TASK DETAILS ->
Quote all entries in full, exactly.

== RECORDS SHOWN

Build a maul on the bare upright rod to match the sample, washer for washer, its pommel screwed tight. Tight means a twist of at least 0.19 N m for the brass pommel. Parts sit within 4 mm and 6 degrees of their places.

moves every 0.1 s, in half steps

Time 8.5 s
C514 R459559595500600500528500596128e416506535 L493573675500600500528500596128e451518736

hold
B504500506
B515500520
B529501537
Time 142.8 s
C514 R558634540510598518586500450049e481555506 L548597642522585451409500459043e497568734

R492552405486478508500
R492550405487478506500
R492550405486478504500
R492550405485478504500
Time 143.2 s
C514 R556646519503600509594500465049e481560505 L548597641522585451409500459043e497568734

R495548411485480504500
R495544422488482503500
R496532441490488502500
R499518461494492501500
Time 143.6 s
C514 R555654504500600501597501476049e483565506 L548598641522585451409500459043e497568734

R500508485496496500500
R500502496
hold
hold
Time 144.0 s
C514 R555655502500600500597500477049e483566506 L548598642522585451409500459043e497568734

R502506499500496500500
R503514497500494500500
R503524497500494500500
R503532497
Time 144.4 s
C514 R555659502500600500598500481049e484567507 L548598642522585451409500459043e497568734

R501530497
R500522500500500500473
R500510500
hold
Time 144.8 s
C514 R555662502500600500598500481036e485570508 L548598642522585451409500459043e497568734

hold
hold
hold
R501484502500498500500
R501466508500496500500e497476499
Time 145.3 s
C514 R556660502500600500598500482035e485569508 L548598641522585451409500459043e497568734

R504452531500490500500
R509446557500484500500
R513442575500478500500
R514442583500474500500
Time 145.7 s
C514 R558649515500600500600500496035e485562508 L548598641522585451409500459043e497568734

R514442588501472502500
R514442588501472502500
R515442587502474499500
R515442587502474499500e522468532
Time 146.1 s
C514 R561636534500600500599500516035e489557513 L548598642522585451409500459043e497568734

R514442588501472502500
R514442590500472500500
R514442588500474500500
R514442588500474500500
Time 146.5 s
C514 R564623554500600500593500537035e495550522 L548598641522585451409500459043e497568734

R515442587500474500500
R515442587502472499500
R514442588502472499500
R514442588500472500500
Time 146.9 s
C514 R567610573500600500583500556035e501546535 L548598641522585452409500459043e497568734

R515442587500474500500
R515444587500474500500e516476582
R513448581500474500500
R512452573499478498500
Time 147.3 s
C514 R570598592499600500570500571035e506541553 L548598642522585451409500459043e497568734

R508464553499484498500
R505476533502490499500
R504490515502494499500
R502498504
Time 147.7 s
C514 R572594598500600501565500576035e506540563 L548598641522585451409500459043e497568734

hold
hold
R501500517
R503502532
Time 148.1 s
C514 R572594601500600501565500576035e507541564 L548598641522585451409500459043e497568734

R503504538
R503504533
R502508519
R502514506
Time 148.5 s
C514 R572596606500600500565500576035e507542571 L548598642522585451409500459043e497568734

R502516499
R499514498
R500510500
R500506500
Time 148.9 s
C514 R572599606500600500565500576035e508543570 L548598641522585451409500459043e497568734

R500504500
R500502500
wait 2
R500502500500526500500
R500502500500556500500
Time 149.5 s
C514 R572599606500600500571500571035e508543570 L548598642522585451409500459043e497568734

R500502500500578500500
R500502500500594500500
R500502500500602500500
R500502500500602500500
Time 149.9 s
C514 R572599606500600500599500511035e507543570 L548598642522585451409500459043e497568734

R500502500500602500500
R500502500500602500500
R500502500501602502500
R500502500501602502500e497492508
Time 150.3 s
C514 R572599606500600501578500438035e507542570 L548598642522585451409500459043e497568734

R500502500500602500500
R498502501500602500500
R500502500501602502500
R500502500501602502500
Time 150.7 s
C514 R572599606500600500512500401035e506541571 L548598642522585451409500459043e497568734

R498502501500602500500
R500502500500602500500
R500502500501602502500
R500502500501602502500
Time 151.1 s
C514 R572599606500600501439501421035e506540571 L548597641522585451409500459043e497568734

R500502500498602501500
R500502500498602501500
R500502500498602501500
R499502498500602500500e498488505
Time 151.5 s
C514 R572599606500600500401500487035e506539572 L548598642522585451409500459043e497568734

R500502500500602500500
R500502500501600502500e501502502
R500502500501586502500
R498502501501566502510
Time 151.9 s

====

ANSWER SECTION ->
Build a maul on the bare upright rod to match the sample, washer for washer, its pommel screwed tight. Tight means a twist of at least 0.19 N m for the brass pommel. Parts sit within 4 mm and 6 degrees of their places.

moves every 0.1 s, in half steps

Time 8.5 s
C514 R459559595500600500528500596128e416506535 L493573675500600500528500596128e451518736

hold
B504500506
B515500520
B529501537
Time 142.8 s
C514 R558634540510598518586500450049e481555506 L548597642522585451409500459043e497568734

R492552405486478508500
R492550405487478506500
R492550405486478504500
R492550405485478504500
Time 143.2 s
C514 R556646519503600509594500465049e481560505 L548597641522585451409500459043e497568734

R495548411485480504500
R495544422488482503500
R496532441490488502500
R499518461494492501500
Time 143.6 s
C514 R555654504500600501597501476049e483565506 L548598641522585451409500459043e497568734

R500508485496496500500
R500502496
hold
hold
Time 144.0 s
C514 R555655502500600500597500477049e483566506 L548598642522585451409500459043e497568734

R502506499500496500500
R503514497500494500500
R503524497500494500500
R503532497
Time 144.4 s
C514 R555659502500600500598500481049e484567507 L548598642522585451409500459043e497568734

R501530497
R500522500500500500473
R500510500
hold
Time 144.8 s
C514 R555662502500600500598500481036e485570508 L548598642522585451409500459043e497568734

hold
hold
hold
R501484502500498500500
R501466508500496500500e497476499
Time 145.3 s
C514 R556660502500600500598500482035e485569508 L548598641522585451409500459043e497568734

R504452531500490500500
R509446557500484500500
R513442575500478500500
R514442583500474500500
Time 145.7 s
C514 R558649515500600500600500496035e485562508 L548598641522585451409500459043e497568734

R514442588501472502500
R514442588501472502500
R515442587502474499500
R515442587502474499500e522468532
Time 146.1 s
C514 R561636534500600500599500516035e489557513 L548598642522585451409500459043e497568734

R514442588501472502500
R514442590500472500500
R514442588500474500500
R514442588500474500500
Time 146.5 s
C514 R564623554500600500593500537035e495550522 L548598641522585451409500459043e497568734

R515442587500474500500
R515442587502472499500
R514442588502472499500
R514442588500472500500
Time 146.9 s
C514 R567610573500600500583500556035e501546535 L548598641522585452409500459043e497568734

R515442587500474500500
R515444587500474500500e516476582
R513448581500474500500
R512452573499478498500
Time 147.3 s
C514 R570598592499600500570500571035e506541553 L548598642522585451409500459043e497568734

R508464553499484498500
R505476533502490499500
R504490515502494499500
R502498504
Time 147.7 s
C514 R572594598500600501565500576035e506540563 L548598641522585451409500459043e497568734

hold
hold
R501500517
R503502532
Time 148.1 s
C514 R572594601500600501565500576035e507541564 L548598641522585451409500459043e497568734

R503504538
R503504533
R502508519
R502514506
Time 148.5 s
C514 R572596606500600500565500576035e507542571 L548598642522585451409500459043e497568734

R502516499
R499514498
R500510500
R500506500
Time 148.9 s
C514 R572599606500600500565500576035e508543570 L548598641522585451409500459043e497568734

R500504500
R500502500
wait 2
R500502500500526500500
R500502500500556500500
Time 149.5 s
C514 R572599606500600500571500571035e508543570 L548598642522585451409500459043e497568734

R500502500500578500500
R500502500500594500500
R500502500500602500500
R500502500500602500500
Time 149.9 s
C514 R572599606500600500599500511035e507543570 L548598642522585451409500459043e497568734

R500502500500602500500
R500502500500602500500
R500502500501602502500
R500502500501602502500e497492508
Time 150.3 s
C514 R572599606500600501578500438035e507542570 L548598642522585451409500459043e497568734

R500502500500602500500
R498502501500602500500
R500502500501602502500
R500502500501602502500
Time 150.7 s
C514 R572599606500600500512500401035e506541571 L548598642522585451409500459043e497568734

R498502501500602500500
R500502500500602500500
R500502500501602502500
R500502500501602502500
Time 151.1 s
C514 R572599606500600501439501421035e506540571 L548597641522585451409500459043e497568734

R500502500498602501500
R500502500498602501500
R500502500498602501500
R499502498500602500500e498488505
Time 151.5 s
C514 R572599606500600500401500487035e506539572 L548598642522585451409500459043e497568734

R500502500500602500500
R500502500501600502500e501502502
R500502500501586502500
R498502501501566502510
Time 151.9 s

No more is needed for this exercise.